Os perigos dos computadores na educação

Por João Malheiro, doutor em Educação pela UFRJ,
e-mail: malheiro.com@gmail.com BLOG: escoladesagres.org


Parece que não passa mais pela cabeça de nenhum educador ser contra os computadores no processo educacional. As possibilidades dos recursos disponíveis como instrumento de comunicação e de informação são tão grandes que qualquer pessoa de visão perceberá a necessidade de investir pesado nas tecnologias informáticas. Por outro lado, é importante não ser ingênuo, e também ser capaz de enxergar, por trás desta nova onda educacional, muita ideologia, diversos interesses políticos e financeiros e, principalmente, uma grande ilusão de que o avanço tecnológico irá resolver os principais problemas de aprendizagem.

Com efeito, muitos governantes acreditam que estes novos recursos didáticos irão nivelar as diferenças sociais, ajudar na educação dos mais desfavorecidos, preparar jovens para uma atividade profissional promissora e, a longo prazo, inclusive ajudar a poupar dinheiro na escola, dispensando uma parte dos professores, considerados “desnecessários”.

Outras vezes são os informes oficiais ou os artigos sobre a tecnologia da informação na educação que estão cheios de clichês sobre a “relevância” e a “modernidade” das novas máquinas na sala de aula, ou sobre sua importância para alcançar a verdadeira “autonomia” dos alunos.

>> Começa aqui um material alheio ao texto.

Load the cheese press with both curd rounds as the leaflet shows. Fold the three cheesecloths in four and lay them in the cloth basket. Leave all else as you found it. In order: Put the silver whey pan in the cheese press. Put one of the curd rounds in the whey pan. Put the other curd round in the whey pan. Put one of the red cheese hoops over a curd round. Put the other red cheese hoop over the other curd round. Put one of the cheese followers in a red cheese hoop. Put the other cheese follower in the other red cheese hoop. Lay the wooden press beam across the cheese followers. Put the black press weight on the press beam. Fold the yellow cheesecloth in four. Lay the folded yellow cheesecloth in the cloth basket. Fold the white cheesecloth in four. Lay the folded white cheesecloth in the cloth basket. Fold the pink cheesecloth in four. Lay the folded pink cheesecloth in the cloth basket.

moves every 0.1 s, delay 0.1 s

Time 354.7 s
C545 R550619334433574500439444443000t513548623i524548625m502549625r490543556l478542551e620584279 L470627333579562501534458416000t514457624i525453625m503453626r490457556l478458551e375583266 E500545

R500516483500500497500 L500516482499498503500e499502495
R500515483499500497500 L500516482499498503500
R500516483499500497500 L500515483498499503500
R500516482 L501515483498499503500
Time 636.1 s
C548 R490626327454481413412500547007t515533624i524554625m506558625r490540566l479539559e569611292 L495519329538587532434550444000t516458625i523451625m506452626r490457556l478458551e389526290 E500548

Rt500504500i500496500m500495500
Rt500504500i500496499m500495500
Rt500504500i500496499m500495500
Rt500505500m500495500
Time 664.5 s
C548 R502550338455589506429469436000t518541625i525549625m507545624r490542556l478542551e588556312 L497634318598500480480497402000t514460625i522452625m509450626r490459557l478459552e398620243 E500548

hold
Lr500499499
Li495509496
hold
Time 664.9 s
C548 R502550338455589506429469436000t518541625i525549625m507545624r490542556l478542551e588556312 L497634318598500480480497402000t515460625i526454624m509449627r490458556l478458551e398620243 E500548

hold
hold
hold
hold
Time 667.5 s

Entretanto, não costumam referir-se às consequências de longo prazo causadas por estes recursos na vida dos alunos, e muito menos aos resultados para o desenvolvimento do pensamento da criança. Com frequência destacam o prazer que a criança manifesta ao utilizar estas tecnologias nas tarefas escolares, mas não se preocupam em comparar os ganhos reais que se obtém em determinada disciplina adotando ou não tais ferramentas. Destes referidos documentos, costumam constar também preocupações com os docentes, indicando que devem aprender a utilizar melhor os recursos informáticos. Porém, raramente aconselham uma atualização ou aprofundamento na matéria específica que devem transmitir aos alunos. O método é visto como mais importante que o conteúdo.

Por fim, são muitos vezes alguns filósofos e psicólogos da educação os que possuem uma visão um tanto distorcida da realidade dos alunos ao acreditar que o computador irá desenvolver o gênio criador que estaria latente em toda a criança, e que, ao ser libertada dos estudos sistemáticos, ela poderia por conta própria aprender com muito mais motivação e proveito... Será real isto?

Erling Dale, um pesquisador sueco nesta matéria, critica o método que assume ser mais produtivo dar rédea solta aos impulsos criadores dos alunos, do primário ao secundário, deixando-lhes liberdade para desenhar, pintar, etc. Segundo Dale, tal modelo é falso, pois quando a criança realiza algum trabalho nestas condições, ela não produziu qualquer obra de arte, mas simplesmente provas de uma motricidade não desenvolvida. Caso não seja ajudada a desenvolvê-la aprendendo novas formas de expressão, passará a pintar na única forma que sua limitada capacidade conceberá, estancando seus dotes artísticos com apenas sete anos. E o pesquisador conclui: a pedagogia que se baseia na livre expressão da personalidade do menino provavelmente deixará muitos jovens “desenhando como quem tem sete anos”, mas em todas as matérias escolares!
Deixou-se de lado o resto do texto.